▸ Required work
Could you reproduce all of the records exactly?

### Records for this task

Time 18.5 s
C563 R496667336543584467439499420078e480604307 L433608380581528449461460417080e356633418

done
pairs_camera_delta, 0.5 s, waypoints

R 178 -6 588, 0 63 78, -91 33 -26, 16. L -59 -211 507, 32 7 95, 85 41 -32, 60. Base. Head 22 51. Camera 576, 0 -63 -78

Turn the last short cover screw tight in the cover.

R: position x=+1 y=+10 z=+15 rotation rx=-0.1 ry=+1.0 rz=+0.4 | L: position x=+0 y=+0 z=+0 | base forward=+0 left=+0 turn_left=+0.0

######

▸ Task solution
Time 18.5 s
C563 R496667336543584467439499420078e480604307 L433608380581528449461460417080e356633418

done
pairs_camera_delta, 0.5 s, waypoints

R 178 -6 588, 0 63 78, -91 33 -26, 16. L -59 -211 507, 32 7 95, 85 41 -32, 60. Base. Head 22 51. Camera 576, 0 -63 -78

Turn the last short cover screw tight in the cover.

R: position x=+1 y=+10 z=+15 rotation rx=-0.1 ry=+1.0 rz=+0.4 | L: position x=+0 y=+0 z=+0 | base forward=+0 left=+0 turn_left=+0.0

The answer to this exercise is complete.